A artist panel, including School of Dance Director Duane Cyrus, will discuss “Preserving the Legacy of Black Storytelling Through Art” at ALIVE! on Feb. 6 at the Marroney Theatre, in collaboration with the Black Faculty Speaker Series.
In addition to the panel, the School of Dance Ensemble will perform “Three Rooms,” with choreography inspired by the painting of Allison Miller.
The feature guests include:
- Edwin A. Bodney, spoken word poet | IG: @edwinbodney
- Duane Cyrus, director, School of Dance | IG: @cyart4 | Faculty Bio
- Kristen V. Carter, executive producer, educator | IG: @kristenvcarter | Artist website
- Damon Davis, mixed media artist | IG: @damondavis | Artist website
- Elizabeth Denneau, visual artist, art educator | IG: lizz_denneau | Artist website
- Adia Jamille, textile artist | IG: @adiajamille | Artist website
- Moderator: Adiba Nelson, coordinator, MLK Student Space | IG: @adibanelson | Artist website
Bios

edwin bodney is a Black, Queer, non-binary artist, award-winning educator, and nationally recognized poet from Los Angeles. As someone living with M.S. and the rest of the world’s chaos, they strive to remind all vulnerable communities of their joy and laughter. bodney and their work have been featured in platforms and publications like Button Poetry, Platypus Press, The Exposition Review, The Advocate, Lexus, TvOne, Amazon Prime, UW-Madison, and many others. Their full-length book of poetry, “A Study of Hands” (2017) is available through Not A Cult Media. bodney is one of the co-hosts of Da Poetry Lounge, one of the country’s largest and longest-running, non-profit poetry venues. bodney works supporting LGBTQ+ students at California State University, Dominguez Hills.
Duane Cyrus is director of the School of Dance at the University of Arizona and a founding member of the North Carolina-based collective, Theatre of Movement. A graduate of the Juilliard School (BFA) and University of Illinois at Urbana (MFA), he is an award-winning artist, educator, curator, and producer committed to interdisciplinary art projects, collaboration, and career sustainability for artists—producing his work on national and international platforms. He has performed with the Alvin Ailey American Dance Theater, Martha Graham Dance Company, and Disney’s “The Lion King” (original London cast) among others. Cyrus is the co-author and editor of “Vital Grace: The Black Male Dancer” a photographic essay co-authored with Joanne Savio. Cyrus, a 2018 Bessie Award nominee, is a recipient of the Princess Grace Foundation Award for Emerging Artists, Coleman Entrepreneurship Fellow, and two-time North Carolina Arts Council Choreography Fellow.

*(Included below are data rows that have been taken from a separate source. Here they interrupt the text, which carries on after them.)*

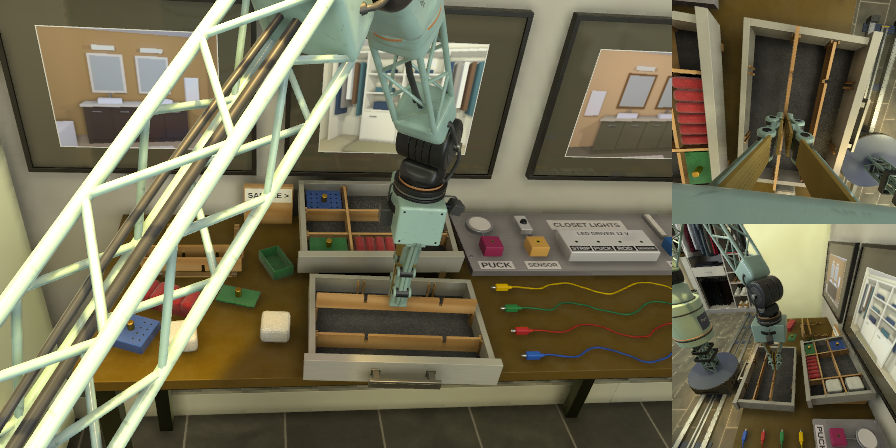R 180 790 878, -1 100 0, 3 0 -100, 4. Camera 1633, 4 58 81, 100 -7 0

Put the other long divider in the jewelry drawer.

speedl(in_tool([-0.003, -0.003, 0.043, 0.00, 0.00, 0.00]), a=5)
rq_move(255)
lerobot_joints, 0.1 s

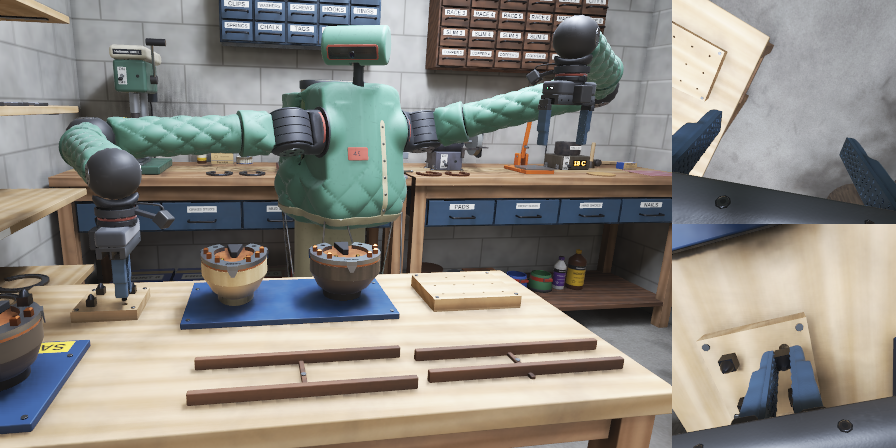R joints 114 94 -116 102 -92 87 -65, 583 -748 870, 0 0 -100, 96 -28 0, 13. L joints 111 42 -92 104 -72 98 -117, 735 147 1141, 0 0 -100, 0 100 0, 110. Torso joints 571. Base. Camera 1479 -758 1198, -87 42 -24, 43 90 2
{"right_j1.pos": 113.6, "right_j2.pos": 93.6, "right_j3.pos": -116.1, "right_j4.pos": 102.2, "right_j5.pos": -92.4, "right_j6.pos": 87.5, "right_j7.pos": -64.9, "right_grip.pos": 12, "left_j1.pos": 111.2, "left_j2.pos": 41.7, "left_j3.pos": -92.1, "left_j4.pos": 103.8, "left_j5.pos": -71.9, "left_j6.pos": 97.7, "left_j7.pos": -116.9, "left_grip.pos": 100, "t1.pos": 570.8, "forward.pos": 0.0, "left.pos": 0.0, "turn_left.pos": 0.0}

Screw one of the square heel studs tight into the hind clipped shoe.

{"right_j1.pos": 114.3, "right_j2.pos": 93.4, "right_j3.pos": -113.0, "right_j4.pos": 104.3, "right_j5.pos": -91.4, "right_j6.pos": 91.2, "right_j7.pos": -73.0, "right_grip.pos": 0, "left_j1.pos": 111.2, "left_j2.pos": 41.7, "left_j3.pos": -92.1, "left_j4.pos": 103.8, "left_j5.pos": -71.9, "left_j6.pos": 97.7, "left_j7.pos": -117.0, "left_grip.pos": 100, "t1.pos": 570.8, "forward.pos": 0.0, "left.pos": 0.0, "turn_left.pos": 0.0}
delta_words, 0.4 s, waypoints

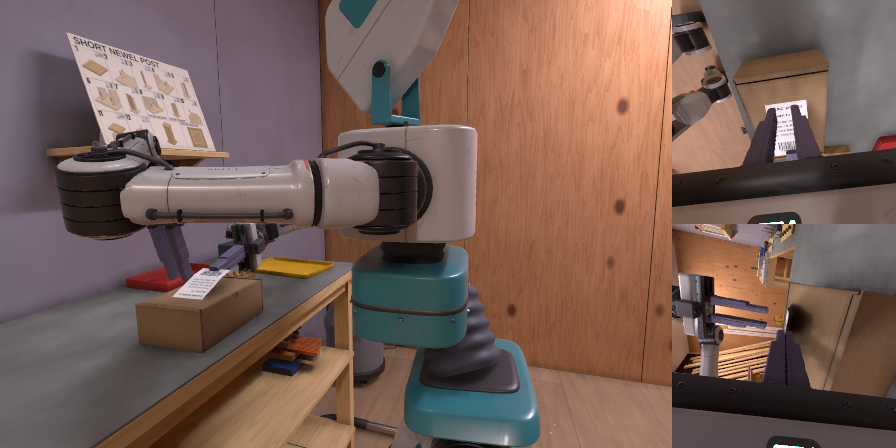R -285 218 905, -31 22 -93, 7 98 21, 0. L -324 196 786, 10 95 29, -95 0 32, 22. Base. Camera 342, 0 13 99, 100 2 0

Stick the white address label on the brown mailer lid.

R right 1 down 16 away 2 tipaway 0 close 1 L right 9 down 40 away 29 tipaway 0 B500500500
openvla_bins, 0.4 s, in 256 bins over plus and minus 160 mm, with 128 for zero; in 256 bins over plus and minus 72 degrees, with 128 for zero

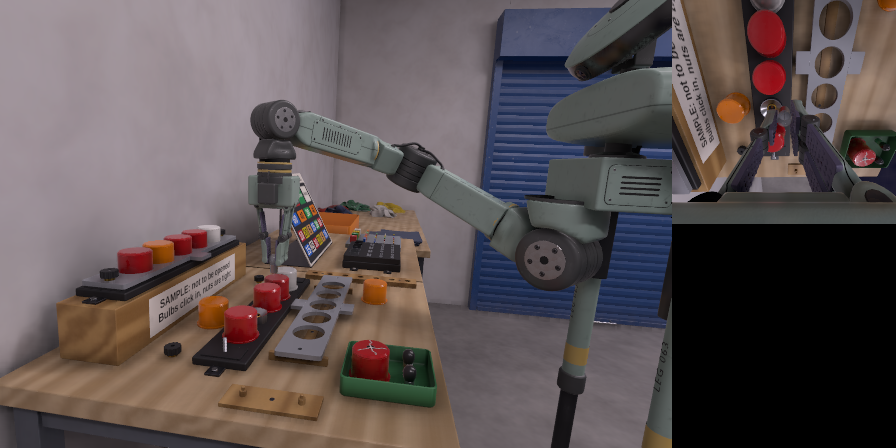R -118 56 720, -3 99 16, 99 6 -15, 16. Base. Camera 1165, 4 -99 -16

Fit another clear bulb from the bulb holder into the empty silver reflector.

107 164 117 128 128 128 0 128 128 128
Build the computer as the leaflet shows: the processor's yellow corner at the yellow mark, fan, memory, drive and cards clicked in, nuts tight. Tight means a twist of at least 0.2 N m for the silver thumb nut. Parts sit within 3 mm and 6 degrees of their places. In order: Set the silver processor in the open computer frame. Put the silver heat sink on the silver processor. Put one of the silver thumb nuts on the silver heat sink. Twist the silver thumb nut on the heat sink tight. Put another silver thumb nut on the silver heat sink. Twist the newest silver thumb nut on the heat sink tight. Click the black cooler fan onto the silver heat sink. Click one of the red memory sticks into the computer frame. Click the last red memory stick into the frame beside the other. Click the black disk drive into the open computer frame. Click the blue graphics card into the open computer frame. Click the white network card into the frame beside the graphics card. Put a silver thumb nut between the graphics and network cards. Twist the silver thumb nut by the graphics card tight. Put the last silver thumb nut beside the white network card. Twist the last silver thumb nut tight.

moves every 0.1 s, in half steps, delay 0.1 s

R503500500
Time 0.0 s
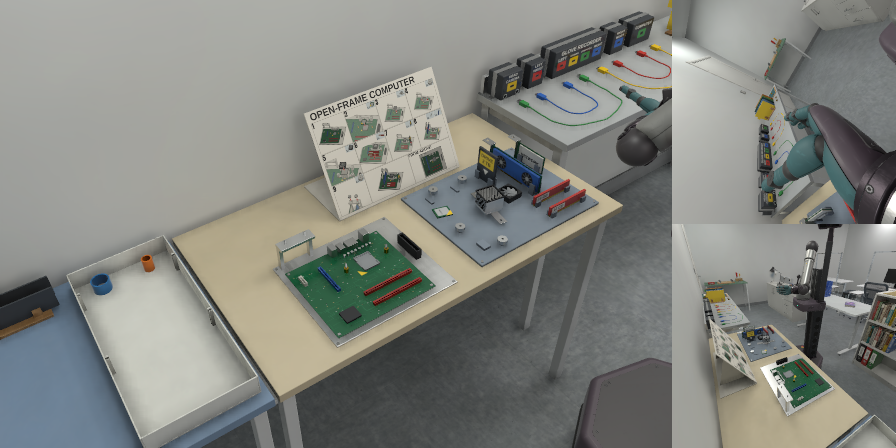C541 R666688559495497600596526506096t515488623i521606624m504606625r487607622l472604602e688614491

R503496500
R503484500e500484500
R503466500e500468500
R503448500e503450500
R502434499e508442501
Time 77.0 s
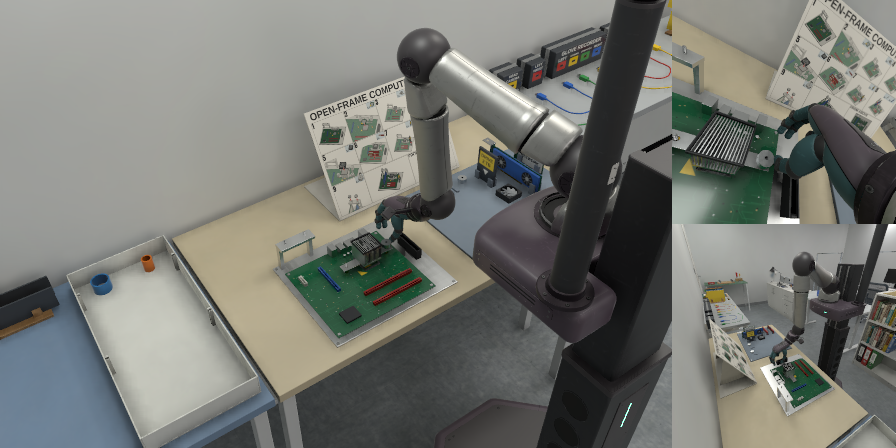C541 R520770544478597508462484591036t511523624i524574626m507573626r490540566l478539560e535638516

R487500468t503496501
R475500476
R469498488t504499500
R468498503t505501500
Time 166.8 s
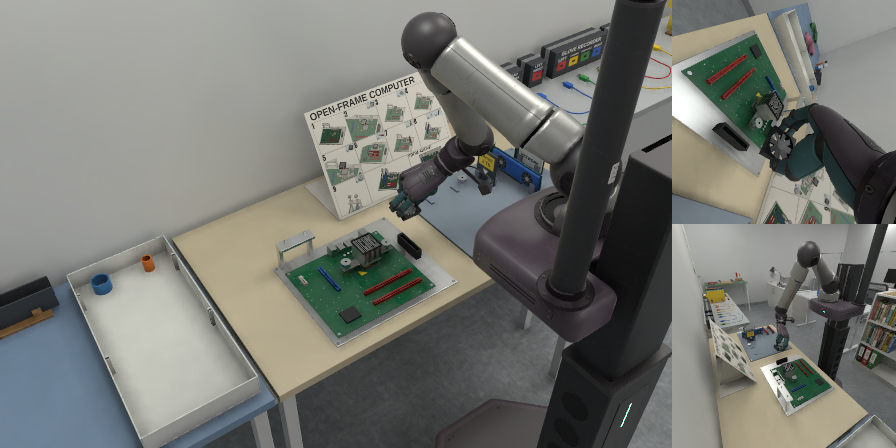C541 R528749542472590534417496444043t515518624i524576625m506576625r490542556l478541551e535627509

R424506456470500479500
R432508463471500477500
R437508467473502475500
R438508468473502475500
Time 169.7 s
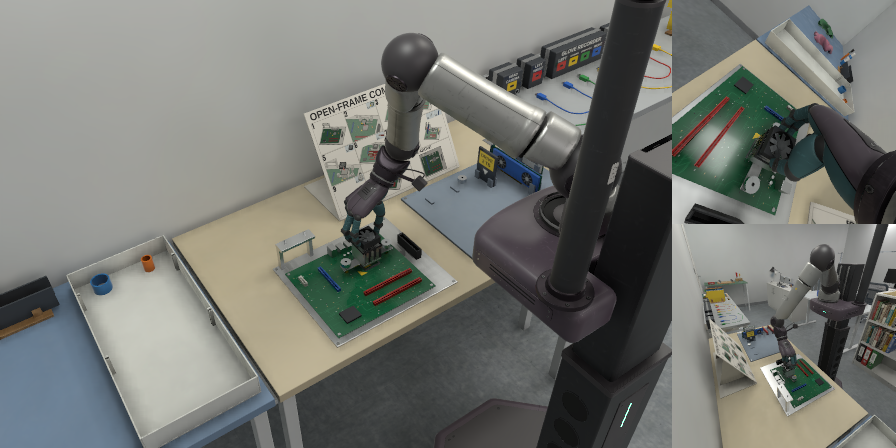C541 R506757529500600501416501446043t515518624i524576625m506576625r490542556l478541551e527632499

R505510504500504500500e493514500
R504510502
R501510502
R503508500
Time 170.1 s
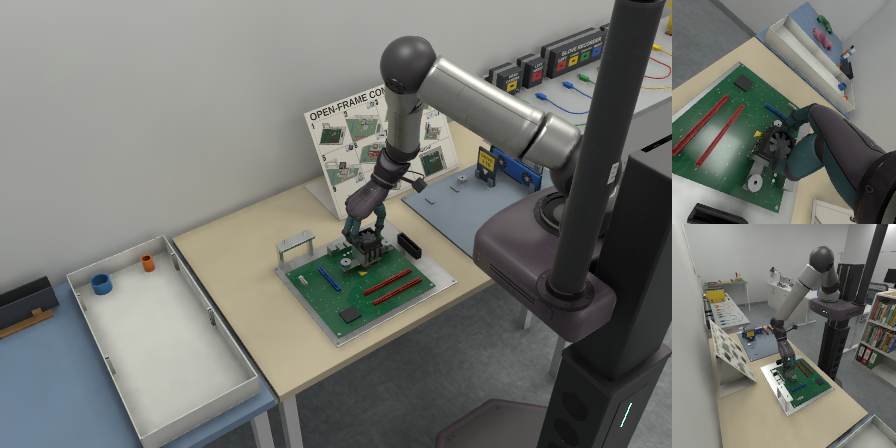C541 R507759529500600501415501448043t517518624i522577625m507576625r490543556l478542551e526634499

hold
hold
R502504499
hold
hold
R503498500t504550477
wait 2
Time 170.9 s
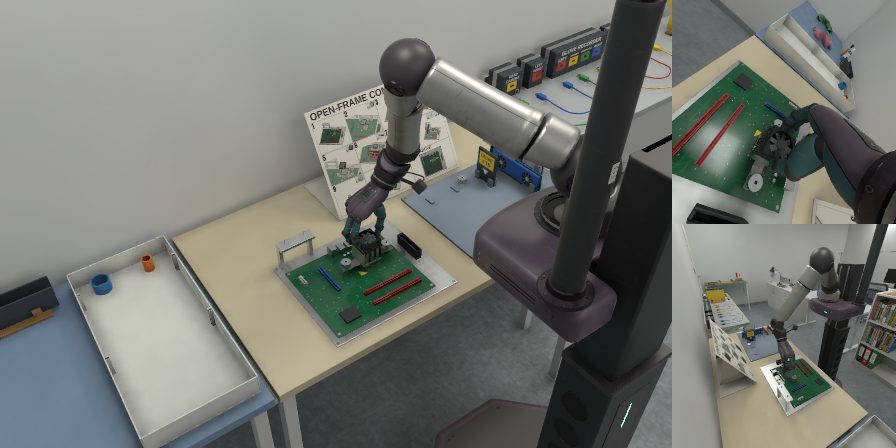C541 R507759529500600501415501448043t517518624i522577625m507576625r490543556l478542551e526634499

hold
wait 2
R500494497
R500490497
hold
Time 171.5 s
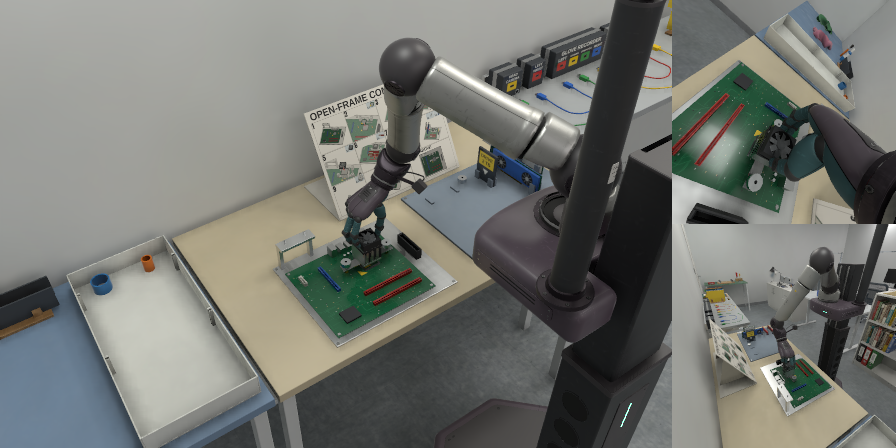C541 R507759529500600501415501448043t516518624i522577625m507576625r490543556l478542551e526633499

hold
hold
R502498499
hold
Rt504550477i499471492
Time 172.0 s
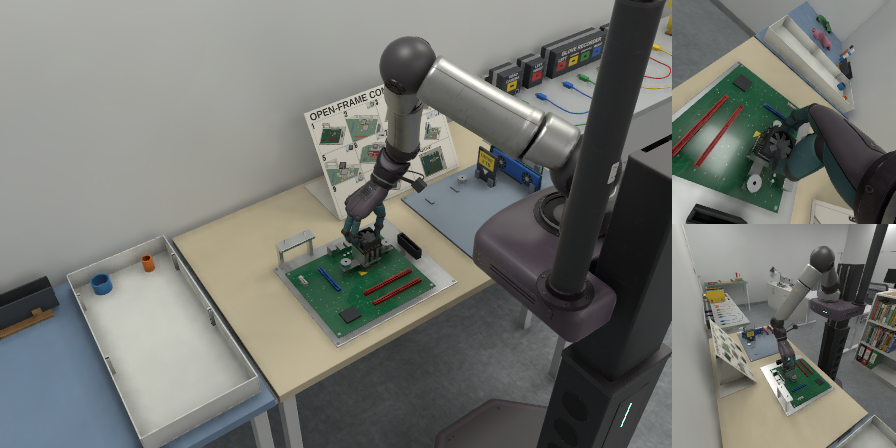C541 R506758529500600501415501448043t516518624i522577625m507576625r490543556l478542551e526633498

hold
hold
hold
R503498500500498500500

He also holds a Not-for-Profit Management Certificate from Duke University; and Anne Fulton Carter Business Plan competition winner. Cyrus was a professor at the University of North Carolina at Greensboro for 17 years and former member of the UNCG Entrepreneurship Cross Disciplinary Advisory Board. He currently serves on the board of Blue Lotus Artist Collective and the School of American Ballet’s Alumni Diversity Advisory Board.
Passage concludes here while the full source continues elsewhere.